Heboh Tepuk Pramuka 'Islam Yes, Kafir No', Pembina Dipanggil Kwarcab

Reporter : Maulana Kautsar
Selasa, 14 Januari 2020 08:01
Heboh Tepuk Pramuka 'Islam Yes, Kafir No', Pembina Dipanggil Kwarcab
Kwarcab segera melakukan penelusuran.

Dream - Yel-yel yang diajarkan pembina Pramuka asal Gunungkidul, Yogyakarta mengajarkan para peserta praktik Kursus Mahir Lanjutan pembina Pramuka, menuai kontroversi.

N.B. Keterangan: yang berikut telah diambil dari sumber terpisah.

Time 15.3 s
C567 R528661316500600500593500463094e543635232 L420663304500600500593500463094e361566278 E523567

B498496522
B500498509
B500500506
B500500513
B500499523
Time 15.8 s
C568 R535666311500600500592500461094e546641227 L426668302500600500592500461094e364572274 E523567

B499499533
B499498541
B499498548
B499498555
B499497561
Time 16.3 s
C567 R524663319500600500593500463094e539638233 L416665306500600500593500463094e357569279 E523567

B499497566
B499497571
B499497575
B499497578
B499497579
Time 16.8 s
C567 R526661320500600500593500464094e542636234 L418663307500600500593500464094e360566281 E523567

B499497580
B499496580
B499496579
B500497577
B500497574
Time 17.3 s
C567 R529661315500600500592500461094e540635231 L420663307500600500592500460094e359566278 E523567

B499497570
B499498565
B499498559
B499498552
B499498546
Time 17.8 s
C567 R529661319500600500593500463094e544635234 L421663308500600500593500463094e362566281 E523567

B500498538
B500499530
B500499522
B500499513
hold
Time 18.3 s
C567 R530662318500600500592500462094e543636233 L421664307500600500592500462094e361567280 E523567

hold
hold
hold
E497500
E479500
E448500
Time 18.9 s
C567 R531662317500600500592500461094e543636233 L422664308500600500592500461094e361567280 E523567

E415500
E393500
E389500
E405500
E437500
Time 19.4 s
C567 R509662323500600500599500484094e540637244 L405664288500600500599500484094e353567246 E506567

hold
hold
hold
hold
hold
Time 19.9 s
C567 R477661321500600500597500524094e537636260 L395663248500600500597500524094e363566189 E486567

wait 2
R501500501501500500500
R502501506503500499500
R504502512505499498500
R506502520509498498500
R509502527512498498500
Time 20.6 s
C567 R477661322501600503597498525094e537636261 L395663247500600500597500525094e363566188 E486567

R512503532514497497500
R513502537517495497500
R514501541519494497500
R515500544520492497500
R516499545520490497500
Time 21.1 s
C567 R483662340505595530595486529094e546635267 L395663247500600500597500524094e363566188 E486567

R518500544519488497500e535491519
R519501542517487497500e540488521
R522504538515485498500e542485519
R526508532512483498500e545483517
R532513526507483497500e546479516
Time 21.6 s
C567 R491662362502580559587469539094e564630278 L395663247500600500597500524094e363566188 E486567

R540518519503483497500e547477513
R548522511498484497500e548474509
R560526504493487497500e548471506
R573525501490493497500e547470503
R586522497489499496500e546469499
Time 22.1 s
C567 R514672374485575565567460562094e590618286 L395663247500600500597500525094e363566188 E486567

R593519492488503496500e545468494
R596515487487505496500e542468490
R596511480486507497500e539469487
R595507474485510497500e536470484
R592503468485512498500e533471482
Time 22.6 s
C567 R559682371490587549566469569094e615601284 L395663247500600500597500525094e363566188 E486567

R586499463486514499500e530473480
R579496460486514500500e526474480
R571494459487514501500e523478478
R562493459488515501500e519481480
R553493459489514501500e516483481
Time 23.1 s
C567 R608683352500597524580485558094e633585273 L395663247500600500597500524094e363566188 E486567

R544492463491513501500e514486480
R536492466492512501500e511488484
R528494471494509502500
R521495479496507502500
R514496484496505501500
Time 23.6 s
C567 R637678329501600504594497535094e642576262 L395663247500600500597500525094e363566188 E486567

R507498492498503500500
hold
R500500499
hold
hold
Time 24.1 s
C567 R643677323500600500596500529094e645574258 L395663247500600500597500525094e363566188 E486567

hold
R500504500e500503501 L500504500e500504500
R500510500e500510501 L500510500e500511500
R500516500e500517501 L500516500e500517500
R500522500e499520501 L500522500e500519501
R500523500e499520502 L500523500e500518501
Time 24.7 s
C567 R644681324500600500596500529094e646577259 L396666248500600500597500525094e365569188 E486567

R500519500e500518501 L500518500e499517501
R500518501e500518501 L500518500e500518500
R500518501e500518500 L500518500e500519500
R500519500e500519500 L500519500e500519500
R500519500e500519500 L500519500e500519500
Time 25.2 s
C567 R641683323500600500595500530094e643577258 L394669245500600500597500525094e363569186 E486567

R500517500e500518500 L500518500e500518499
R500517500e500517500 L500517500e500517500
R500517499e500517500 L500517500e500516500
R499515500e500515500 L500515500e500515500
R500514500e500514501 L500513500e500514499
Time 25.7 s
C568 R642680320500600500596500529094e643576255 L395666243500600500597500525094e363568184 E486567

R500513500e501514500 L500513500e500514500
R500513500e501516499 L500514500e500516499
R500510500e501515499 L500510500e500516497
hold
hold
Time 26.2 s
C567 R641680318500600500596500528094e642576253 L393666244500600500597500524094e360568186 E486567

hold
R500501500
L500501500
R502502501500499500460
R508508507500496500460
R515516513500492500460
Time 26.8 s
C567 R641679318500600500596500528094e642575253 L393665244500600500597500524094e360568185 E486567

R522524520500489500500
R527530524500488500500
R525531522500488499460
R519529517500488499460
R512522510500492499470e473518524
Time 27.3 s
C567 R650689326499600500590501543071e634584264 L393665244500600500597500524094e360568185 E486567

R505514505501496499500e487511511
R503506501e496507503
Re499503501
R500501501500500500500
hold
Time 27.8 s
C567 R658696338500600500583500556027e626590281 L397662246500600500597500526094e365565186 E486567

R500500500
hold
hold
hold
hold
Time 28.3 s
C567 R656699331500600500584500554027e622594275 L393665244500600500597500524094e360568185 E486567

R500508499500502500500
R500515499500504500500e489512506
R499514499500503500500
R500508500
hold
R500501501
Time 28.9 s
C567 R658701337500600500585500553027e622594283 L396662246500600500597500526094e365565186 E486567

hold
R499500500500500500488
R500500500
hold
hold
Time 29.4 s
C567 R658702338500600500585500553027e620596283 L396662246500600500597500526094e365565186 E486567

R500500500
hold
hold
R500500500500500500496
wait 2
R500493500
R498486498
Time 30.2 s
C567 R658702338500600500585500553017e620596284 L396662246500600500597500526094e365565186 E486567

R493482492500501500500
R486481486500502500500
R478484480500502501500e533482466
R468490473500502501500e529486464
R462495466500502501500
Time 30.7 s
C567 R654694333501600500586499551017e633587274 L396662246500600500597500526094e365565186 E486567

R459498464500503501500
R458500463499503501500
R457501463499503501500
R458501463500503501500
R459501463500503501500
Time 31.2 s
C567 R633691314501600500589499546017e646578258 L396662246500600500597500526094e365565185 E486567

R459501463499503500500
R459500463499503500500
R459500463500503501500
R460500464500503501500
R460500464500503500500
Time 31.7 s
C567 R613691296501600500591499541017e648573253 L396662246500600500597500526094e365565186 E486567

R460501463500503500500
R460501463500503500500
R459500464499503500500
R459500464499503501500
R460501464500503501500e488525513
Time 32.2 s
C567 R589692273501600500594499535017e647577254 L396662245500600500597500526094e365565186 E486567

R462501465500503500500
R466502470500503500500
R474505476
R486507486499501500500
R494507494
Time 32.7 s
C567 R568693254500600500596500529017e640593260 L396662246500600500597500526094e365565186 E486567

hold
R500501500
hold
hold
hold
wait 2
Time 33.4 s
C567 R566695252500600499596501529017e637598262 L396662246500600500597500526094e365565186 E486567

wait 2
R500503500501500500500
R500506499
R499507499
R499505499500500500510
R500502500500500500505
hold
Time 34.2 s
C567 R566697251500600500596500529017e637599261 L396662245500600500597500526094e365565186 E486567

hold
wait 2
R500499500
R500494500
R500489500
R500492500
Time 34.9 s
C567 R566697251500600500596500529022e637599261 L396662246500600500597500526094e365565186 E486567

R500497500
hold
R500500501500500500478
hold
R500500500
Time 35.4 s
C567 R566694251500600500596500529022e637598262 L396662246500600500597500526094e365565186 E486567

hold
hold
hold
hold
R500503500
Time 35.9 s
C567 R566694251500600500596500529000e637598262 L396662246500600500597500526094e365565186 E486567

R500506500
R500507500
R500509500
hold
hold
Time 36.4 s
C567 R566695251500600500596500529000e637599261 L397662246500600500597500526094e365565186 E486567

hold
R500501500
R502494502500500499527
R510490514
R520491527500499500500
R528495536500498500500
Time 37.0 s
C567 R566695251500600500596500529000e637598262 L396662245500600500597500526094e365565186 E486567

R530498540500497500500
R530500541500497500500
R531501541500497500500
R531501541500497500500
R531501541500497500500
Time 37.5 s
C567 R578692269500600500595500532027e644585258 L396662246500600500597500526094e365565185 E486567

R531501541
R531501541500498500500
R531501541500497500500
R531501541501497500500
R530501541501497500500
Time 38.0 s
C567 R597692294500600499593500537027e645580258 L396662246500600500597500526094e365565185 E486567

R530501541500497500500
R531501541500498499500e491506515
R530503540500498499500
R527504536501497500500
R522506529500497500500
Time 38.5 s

Di depan murid-murid siswa SD Negeri Timuran, dia mengajarkan yel-yel dengan narasi 'Islam-Islam yes, Kafir-Kafir No'.

Dilaporkan Harian Jogja peristiwa itu terjadi Jumat, 10 Januari 2020. Orang tua siswa mengunggah kejadian itu ke aplikasi perpesanan.

Sang orang tua murid juga melempar protes atas munculnya yel-yel tersebut.

Kepala SD Negeri Timuran, Esti Kartini membenarkan kegiatan Pramuka di sekolahnya. Tapi, dia tidak mengetahui secara detail kejadian tepuk SARA.

" SD Negeri Timuran hanya ketempatan, itu semua materi dan pembina dari kwartir cabang (kwarcab) Pramuka Kota Yogyakarta. Kami juga baru mendengar ini dari teman-teman media. Karena, kami Gugus Depan Kota Yogyakarta, maka kami welcome untuk praktik ini, intinya kami hanya ketempatan saja," kata Esti, Senin, 13 Januari 2020.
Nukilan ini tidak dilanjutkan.